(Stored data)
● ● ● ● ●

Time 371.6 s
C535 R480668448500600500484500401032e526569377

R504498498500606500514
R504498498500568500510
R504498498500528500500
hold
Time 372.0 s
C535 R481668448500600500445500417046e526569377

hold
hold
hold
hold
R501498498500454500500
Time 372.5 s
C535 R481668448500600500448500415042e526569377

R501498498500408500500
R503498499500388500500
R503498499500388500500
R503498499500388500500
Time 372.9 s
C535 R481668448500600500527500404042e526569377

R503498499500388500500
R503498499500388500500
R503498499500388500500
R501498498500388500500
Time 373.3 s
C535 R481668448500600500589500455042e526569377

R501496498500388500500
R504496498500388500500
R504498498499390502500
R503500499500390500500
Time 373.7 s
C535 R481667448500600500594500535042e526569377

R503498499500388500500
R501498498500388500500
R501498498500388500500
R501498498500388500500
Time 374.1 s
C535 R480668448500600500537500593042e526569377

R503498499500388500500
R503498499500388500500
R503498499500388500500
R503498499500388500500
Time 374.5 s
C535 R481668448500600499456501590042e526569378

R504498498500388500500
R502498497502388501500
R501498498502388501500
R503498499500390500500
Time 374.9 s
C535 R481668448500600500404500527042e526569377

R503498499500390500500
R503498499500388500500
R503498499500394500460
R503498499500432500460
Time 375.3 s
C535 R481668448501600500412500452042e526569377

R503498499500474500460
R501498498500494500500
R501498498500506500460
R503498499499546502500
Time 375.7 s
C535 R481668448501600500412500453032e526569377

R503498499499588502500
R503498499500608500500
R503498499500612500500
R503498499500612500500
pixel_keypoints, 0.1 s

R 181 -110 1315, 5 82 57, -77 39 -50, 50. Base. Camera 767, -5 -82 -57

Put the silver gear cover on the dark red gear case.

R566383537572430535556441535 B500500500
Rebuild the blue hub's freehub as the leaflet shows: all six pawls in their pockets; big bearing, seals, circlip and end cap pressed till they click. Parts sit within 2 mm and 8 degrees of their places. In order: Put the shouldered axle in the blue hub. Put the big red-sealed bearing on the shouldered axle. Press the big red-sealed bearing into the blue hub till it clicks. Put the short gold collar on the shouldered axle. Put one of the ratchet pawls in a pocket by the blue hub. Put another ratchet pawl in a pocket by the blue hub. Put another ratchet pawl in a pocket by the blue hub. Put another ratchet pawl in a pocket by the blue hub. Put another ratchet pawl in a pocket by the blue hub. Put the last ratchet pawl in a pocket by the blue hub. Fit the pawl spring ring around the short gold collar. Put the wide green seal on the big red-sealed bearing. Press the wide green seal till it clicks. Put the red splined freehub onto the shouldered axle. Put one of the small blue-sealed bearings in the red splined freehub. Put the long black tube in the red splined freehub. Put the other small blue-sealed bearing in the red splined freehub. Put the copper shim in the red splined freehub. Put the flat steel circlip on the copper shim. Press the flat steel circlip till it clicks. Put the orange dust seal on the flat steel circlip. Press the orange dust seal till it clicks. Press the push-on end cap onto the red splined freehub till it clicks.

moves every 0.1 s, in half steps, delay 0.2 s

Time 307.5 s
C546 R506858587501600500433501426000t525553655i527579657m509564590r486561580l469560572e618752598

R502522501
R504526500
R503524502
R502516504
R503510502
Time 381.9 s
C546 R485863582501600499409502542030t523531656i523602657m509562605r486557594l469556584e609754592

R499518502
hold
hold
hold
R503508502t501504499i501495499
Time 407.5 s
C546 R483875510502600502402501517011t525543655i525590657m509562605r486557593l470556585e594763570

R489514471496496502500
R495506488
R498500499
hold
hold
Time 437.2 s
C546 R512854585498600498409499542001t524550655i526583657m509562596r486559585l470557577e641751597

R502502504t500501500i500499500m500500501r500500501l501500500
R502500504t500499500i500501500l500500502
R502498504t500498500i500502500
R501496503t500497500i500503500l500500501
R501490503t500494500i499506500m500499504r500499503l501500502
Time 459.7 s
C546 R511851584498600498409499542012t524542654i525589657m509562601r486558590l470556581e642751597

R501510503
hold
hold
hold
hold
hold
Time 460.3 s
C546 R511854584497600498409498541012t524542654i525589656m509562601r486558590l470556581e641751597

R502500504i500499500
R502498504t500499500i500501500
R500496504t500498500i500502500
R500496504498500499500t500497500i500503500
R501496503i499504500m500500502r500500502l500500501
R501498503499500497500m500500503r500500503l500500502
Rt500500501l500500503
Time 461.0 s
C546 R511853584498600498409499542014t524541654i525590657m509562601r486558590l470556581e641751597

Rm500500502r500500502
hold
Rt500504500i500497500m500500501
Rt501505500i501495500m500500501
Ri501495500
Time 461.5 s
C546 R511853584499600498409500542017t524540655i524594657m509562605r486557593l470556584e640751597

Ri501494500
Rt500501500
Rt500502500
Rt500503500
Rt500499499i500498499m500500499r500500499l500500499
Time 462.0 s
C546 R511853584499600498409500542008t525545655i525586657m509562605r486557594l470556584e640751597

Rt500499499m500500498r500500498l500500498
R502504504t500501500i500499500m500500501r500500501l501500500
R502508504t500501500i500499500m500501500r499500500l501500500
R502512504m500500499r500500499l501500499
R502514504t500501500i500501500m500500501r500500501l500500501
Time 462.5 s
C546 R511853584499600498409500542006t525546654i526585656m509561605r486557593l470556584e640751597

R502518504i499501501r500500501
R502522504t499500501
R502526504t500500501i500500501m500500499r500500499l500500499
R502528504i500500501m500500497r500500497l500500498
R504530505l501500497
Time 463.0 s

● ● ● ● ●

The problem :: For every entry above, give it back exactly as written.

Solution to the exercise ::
Time 371.6 s
C535 R480668448500600500484500401032e526569377

R504498498500606500514
R504498498500568500510
R504498498500528500500
hold
Time 372.0 s
C535 R481668448500600500445500417046e526569377

hold
hold
hold
hold
R501498498500454500500
Time 372.5 s
C535 R481668448500600500448500415042e526569377

R501498498500408500500
R503498499500388500500
R503498499500388500500
R503498499500388500500
Time 372.9 s
C535 R481668448500600500527500404042e526569377

R503498499500388500500
R503498499500388500500
R503498499500388500500
R501498498500388500500
Time 373.3 s
C535 R481668448500600500589500455042e526569377

R501496498500388500500
R504496498500388500500
R504498498499390502500
R503500499500390500500
Time 373.7 s
C535 R481667448500600500594500535042e526569377

R503498499500388500500
R501498498500388500500
R501498498500388500500
R501498498500388500500
Time 374.1 s
C535 R480668448500600500537500593042e526569377

R503498499500388500500
R503498499500388500500
R503498499500388500500
R503498499500388500500
Time 374.5 s
C535 R481668448500600499456501590042e526569378

R504498498500388500500
R502498497502388501500
R501498498502388501500
R503498499500390500500
Time 374.9 s
C535 R481668448500600500404500527042e526569377

R503498499500390500500
R503498499500388500500
R503498499500394500460
R503498499500432500460
Time 375.3 s
C535 R481668448501600500412500452042e526569377

R503498499500474500460
R501498498500494500500
R501498498500506500460
R503498499499546502500
Time 375.7 s
C535 R481668448501600500412500453032e526569377

R503498499499588502500
R503498499500608500500
R503498499500612500500
R503498499500612500500
pixel_keypoints, 0.1 s

R 181 -110 1315, 5 82 57, -77 39 -50, 50. Base. Camera 767, -5 -82 -57

Put the silver gear cover on the dark red gear case.

R566383537572430535556441535 B500500500
Rebuild the blue hub's freehub as the leaflet shows: all six pawls in their pockets; big bearing, seals, circlip and end cap pressed till they click. Parts sit within 2 mm and 8 degrees of their places. In order: Put the shouldered axle in the blue hub. Put the big red-sealed bearing on the shouldered axle. Press the big red-sealed bearing into the blue hub till it clicks. Put the short gold collar on the shouldered axle. Put one of the ratchet pawls in a pocket by the blue hub. Put another ratchet pawl in a pocket by the blue hub. Put another ratchet pawl in a pocket by the blue hub. Put another ratchet pawl in a pocket by the blue hub. Put another ratchet pawl in a pocket by the blue hub. Put the last ratchet pawl in a pocket by the blue hub. Fit the pawl spring ring around the short gold collar. Put the wide green seal on the big red-sealed bearing. Press the wide green seal till it clicks. Put the red splined freehub onto the shouldered axle. Put one of the small blue-sealed bearings in the red splined freehub. Put the long black tube in the red splined freehub. Put the other small blue-sealed bearing in the red splined freehub. Put the copper shim in the red splined freehub. Put the flat steel circlip on the copper shim. Press the flat steel circlip till it clicks. Put the orange dust seal on the flat steel circlip. Press the orange dust seal till it clicks. Press the push-on end cap onto the red splined freehub till it clicks.

moves every 0.1 s, in half steps, delay 0.2 s

Time 307.5 s
C546 R506858587501600500433501426000t525553655i527579657m509564590r486561580l469560572e618752598

R502522501
R504526500
R503524502
R502516504
R503510502
Time 381.9 s
C546 R485863582501600499409502542030t523531656i523602657m509562605r486557594l469556584e609754592

R499518502
hold
hold
hold
R503508502t501504499i501495499
Time 407.5 s
C546 R483875510502600502402501517011t525543655i525590657m509562605r486557593l470556585e594763570

R489514471496496502500
R495506488
R498500499
hold
hold
Time 437.2 s
C546 R512854585498600498409499542001t524550655i526583657m509562596r486559585l470557577e641751597

R502502504t500501500i500499500m500500501r500500501l501500500
R502500504t500499500i500501500l500500502
R502498504t500498500i500502500
R501496503t500497500i500503500l500500501
R501490503t500494500i499506500m500499504r500499503l501500502
Time 459.7 s
C546 R511851584498600498409499542012t524542654i525589657m509562601r486558590l470556581e642751597

R501510503
hold
hold
hold
hold
hold
Time 460.3 s
C546 R511854584497600498409498541012t524542654i525589656m509562601r486558590l470556581e641751597

R502500504i500499500
R502498504t500499500i500501500
R500496504t500498500i500502500
R500496504498500499500t500497500i500503500
R501496503i499504500m500500502r500500502l500500501
R501498503499500497500m500500503r500500503l500500502
Rt500500501l500500503
Time 461.0 s
C546 R511853584498600498409499542014t524541654i525590657m509562601r486558590l470556581e641751597

Rm500500502r500500502
hold
Rt500504500i500497500m500500501
Rt501505500i501495500m500500501
Ri501495500
Time 461.5 s
C546 R511853584499600498409500542017t524540655i524594657m509562605r486557593l470556584e640751597

Ri501494500
Rt500501500
Rt500502500
Rt500503500
Rt500499499i500498499m500500499r500500499l500500499
Time 462.0 s
C546 R511853584499600498409500542008t525545655i525586657m509562605r486557594l470556584e640751597

Rt500499499m500500498r500500498l500500498
R502504504t500501500i500499500m500500501r500500501l501500500
R502508504t500501500i500499500m500501500r499500500l501500500
R502512504m500500499r500500499l501500499
R502514504t500501500i500501500m500500501r500500501l500500501
Time 462.5 s
C546 R511853584499600498409500542006t525546654i526585656m509561605r486557593l470556584e640751597

R502518504i499501501r500500501
R502522504t499500501
R502526504t500500501i500500501m500500499r500500499l500500499
R502528504i500500501m500500497r500500497l500500498
R504530505l501500497
Time 463.0 s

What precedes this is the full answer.